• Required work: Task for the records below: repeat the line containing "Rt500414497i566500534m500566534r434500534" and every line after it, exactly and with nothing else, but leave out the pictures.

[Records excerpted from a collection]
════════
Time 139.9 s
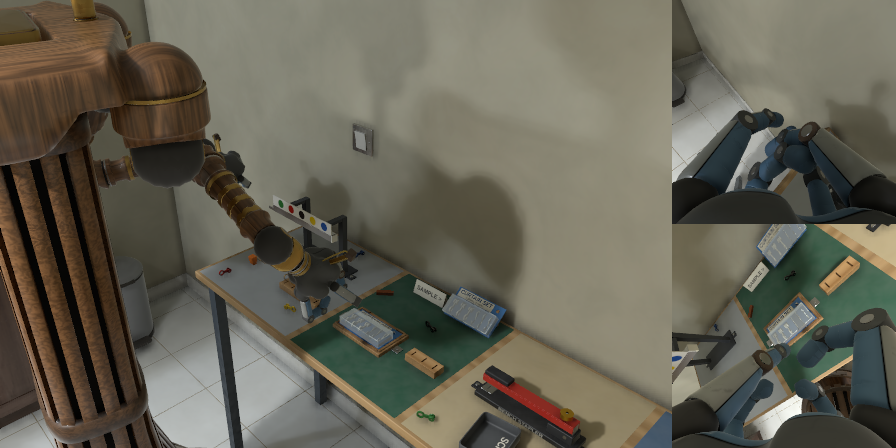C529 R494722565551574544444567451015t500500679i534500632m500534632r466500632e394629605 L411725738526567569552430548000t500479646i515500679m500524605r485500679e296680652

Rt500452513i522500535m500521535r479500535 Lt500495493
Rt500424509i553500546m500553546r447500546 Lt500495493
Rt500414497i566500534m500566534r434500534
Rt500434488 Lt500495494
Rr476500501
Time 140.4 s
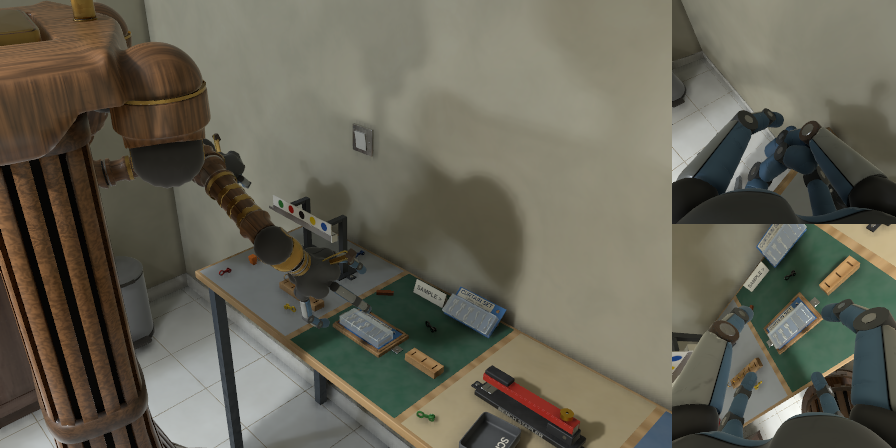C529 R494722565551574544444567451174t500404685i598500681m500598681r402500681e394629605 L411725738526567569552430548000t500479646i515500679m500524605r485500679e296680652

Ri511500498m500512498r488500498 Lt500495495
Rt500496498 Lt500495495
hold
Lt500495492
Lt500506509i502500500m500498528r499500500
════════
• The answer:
Rt500414497i566500534m500566534r434500534
Rt500434488 Lt500495494
Rr476500501
Time 140.4 s
C529 R494722565551574544444567451174t500404685i598500681m500598681r402500681e394629605 L411725738526567569552430548000t500479646i515500679m500524605r485500679e296680652

Ri511500498m500512498r488500498 Lt500495495
Rt500496498 Lt500495495
hold
Lt500495492
Lt500506509i502500500m500498528r499500500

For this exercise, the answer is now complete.